Max, un ragazzo di undici anni, scopre di avere la passione per il Jazz manouche (gitano) - ascoltanto Miraldo, un virtuoso della chitarra -. Max è figlio unico, e passa l'estate da sua nonna.

Spintosi nei quartieri gitani per acquistare una chitarra, in breve tempo, grazie alle lezioni di Miraldo, Max diviene un vero e proprio fenomeno oltre che un conoscitore della musica e della cultura gitana.

Il giovane fa amicizia con Swing, una ragazza gitana della sua età che lo affascina con il suo magnetismo, la sua sicurezza e la sua libertà e con la quale conoscerà le sue prime emozioni amorose.

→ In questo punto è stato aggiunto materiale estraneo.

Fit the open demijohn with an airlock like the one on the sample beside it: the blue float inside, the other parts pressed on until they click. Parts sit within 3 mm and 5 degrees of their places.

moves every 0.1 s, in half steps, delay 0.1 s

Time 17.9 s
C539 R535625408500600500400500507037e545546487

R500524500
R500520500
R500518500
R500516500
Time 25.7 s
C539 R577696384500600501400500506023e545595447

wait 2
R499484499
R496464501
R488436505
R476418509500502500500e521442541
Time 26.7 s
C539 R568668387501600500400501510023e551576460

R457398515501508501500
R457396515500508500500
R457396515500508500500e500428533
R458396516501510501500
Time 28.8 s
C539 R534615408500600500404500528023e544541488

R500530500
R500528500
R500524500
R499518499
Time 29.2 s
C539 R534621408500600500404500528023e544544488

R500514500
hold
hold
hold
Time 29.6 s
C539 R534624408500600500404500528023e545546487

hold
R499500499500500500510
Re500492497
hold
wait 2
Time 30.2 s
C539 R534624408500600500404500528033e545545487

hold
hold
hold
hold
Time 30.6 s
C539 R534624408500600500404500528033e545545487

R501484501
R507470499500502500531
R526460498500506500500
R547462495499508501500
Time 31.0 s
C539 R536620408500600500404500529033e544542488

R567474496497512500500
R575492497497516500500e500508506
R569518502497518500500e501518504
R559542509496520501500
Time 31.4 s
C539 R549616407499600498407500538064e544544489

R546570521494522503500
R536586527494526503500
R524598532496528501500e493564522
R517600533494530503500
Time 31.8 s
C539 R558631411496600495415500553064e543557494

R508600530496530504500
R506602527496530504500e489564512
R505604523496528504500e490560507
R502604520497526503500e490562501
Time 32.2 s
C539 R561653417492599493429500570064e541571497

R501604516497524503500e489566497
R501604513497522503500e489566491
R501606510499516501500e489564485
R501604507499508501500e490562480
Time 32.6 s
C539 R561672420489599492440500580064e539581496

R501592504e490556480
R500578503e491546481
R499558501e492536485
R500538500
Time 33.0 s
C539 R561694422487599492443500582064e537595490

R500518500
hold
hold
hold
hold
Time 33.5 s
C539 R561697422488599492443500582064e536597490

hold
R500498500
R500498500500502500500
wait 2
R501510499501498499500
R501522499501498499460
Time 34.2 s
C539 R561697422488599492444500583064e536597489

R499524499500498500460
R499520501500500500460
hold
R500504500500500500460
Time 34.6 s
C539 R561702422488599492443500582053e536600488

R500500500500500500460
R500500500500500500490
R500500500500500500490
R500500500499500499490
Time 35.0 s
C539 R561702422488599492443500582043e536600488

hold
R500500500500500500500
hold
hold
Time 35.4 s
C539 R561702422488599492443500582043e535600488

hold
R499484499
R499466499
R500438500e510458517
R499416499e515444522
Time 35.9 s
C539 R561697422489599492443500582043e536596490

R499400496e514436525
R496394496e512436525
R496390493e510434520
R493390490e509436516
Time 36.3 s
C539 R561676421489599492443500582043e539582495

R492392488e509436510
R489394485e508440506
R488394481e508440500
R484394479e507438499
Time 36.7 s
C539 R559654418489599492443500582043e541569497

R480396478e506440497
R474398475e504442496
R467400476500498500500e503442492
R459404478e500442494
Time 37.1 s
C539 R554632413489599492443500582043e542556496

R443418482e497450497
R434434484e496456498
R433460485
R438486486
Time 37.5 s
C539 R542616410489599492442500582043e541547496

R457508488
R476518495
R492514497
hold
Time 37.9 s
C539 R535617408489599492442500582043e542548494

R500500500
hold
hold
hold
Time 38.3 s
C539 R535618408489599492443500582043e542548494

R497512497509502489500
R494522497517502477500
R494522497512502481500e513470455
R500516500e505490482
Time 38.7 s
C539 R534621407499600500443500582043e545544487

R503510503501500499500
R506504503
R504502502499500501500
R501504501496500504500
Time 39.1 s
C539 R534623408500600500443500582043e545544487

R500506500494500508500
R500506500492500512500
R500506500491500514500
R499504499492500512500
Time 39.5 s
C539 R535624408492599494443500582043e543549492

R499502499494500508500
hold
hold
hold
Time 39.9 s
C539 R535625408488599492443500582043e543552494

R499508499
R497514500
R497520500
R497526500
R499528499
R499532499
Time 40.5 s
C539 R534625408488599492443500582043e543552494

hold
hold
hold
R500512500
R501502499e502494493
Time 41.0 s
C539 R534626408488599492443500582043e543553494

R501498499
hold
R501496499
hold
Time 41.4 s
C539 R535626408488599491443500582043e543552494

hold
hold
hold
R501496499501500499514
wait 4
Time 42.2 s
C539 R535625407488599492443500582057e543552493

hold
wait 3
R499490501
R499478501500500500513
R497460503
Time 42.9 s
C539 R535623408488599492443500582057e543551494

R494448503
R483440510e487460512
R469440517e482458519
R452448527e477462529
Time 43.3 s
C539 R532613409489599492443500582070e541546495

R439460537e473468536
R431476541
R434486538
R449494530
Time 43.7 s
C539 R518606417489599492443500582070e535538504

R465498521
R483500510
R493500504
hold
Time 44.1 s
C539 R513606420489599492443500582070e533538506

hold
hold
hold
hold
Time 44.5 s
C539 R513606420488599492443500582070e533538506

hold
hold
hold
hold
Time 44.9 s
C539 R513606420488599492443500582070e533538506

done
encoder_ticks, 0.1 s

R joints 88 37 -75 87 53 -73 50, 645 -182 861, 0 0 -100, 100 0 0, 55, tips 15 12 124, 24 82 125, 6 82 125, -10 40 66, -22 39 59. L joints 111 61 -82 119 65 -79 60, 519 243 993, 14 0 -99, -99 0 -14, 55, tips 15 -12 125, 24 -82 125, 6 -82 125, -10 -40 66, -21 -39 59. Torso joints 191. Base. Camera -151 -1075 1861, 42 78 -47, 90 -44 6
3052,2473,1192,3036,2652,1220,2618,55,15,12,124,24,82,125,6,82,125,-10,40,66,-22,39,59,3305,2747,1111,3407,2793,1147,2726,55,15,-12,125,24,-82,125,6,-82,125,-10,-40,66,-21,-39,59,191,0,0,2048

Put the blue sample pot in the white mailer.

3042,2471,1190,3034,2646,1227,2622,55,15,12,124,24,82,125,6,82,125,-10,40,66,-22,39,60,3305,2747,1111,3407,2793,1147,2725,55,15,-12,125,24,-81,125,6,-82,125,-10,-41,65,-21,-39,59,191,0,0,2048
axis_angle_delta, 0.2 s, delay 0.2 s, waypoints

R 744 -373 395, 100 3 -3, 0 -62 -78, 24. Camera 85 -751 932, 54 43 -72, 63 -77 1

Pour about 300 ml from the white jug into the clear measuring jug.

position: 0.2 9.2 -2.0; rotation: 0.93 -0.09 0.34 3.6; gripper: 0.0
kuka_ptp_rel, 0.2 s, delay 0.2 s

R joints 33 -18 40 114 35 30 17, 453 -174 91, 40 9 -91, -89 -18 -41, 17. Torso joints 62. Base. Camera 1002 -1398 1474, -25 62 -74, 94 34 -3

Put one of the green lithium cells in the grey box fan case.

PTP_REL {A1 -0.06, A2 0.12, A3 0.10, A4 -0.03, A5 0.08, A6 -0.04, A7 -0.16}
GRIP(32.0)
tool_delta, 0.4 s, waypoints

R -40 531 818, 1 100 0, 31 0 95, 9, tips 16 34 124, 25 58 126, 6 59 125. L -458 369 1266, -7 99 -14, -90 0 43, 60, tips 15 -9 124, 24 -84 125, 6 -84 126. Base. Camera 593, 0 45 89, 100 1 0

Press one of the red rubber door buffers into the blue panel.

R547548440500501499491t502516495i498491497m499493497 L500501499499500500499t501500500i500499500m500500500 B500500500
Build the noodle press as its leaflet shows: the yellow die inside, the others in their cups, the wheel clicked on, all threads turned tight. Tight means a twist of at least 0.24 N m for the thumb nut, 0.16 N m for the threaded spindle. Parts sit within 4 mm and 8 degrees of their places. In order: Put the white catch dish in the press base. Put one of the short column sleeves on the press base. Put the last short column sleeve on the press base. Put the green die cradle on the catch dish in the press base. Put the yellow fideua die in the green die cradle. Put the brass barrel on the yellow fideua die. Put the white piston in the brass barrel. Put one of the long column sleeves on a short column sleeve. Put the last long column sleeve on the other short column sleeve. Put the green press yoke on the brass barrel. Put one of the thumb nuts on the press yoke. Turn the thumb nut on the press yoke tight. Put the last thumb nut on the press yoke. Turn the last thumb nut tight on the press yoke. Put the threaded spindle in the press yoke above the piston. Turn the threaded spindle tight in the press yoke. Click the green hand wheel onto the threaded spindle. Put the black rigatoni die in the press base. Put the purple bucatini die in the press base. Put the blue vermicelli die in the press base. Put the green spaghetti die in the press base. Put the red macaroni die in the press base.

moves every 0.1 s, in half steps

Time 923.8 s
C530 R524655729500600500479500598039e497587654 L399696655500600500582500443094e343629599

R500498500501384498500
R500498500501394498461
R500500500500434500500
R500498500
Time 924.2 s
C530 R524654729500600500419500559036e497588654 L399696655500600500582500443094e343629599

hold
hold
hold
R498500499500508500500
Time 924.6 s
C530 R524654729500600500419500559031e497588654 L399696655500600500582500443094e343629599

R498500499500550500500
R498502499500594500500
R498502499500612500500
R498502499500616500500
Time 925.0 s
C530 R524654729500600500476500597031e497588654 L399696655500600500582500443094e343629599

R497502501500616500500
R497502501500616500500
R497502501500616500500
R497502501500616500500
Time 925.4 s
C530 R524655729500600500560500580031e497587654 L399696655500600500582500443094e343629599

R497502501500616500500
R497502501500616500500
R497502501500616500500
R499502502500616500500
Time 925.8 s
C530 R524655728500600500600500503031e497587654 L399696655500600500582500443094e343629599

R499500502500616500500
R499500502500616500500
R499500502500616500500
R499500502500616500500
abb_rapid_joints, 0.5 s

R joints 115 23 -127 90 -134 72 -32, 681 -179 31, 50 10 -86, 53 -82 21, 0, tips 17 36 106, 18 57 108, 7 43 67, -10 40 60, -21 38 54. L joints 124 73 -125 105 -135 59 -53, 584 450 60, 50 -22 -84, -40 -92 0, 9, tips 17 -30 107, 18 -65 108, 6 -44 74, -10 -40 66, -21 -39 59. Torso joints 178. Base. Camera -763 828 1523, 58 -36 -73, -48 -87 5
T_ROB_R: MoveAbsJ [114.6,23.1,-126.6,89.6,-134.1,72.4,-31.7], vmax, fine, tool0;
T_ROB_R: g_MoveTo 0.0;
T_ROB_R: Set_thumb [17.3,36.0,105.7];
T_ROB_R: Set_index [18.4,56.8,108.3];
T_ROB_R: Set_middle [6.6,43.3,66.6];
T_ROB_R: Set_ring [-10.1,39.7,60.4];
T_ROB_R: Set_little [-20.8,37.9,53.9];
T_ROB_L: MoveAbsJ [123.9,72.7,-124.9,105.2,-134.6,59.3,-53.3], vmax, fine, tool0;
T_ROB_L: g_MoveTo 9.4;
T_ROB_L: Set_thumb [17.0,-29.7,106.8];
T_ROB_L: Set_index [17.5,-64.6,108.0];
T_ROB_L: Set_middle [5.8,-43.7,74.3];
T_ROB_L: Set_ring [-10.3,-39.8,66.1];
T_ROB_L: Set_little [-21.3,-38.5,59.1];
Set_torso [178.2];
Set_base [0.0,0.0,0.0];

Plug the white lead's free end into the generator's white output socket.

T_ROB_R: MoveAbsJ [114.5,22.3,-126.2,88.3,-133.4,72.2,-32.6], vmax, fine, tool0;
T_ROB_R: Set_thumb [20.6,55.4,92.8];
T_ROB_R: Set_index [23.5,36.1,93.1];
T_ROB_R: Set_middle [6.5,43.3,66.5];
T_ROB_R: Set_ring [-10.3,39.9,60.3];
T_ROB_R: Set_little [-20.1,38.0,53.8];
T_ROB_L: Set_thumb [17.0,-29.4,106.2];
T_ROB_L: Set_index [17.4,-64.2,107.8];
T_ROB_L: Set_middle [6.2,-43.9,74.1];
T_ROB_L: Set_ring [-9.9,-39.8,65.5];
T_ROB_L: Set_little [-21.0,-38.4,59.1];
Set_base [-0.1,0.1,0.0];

Realizzato con il sostegno della Regione Alsazia e della commissine del cinema di Strasburgo.
Presentato alla Berlinale 2002 nella sezione Panorama.

Anno 2001
Regia Tony Gatlif
Attori Oscar Copp, Lou Rech, Tchavolo Schmitt, Mandino Reinhardt, Abdellatif Chaarani, Fabiene Mai
Musiche Mandino Reinhardt, Tchavolo Schmitt, Abdellatiff Chaarani, Tony Gatlif
Durata 90'
Genere commedia musicale
Coproduzione Canal + - Centro Nazionale per la Cinematografia - Communautè Urbaine di Strasburgo - Nikkatsu Corporation - Progress Films - Filmcopi - Rosebud
Distribuzione Mikado

La critica

Swing è un film semplice soave e che delizia.
Gli elementi fondamentali: l'amicizia, la crescita con la conoscenza, la nascita del sentimento amoroso.
Inoltre un vero e proprio documento sulla musica della popolazione Manuche, vero e proprio scrigno di ritmi e melodie di tutta l'europa e del medioriente che vede il suo massimo rappresentante nel grande chitarrista Django Reinhardt.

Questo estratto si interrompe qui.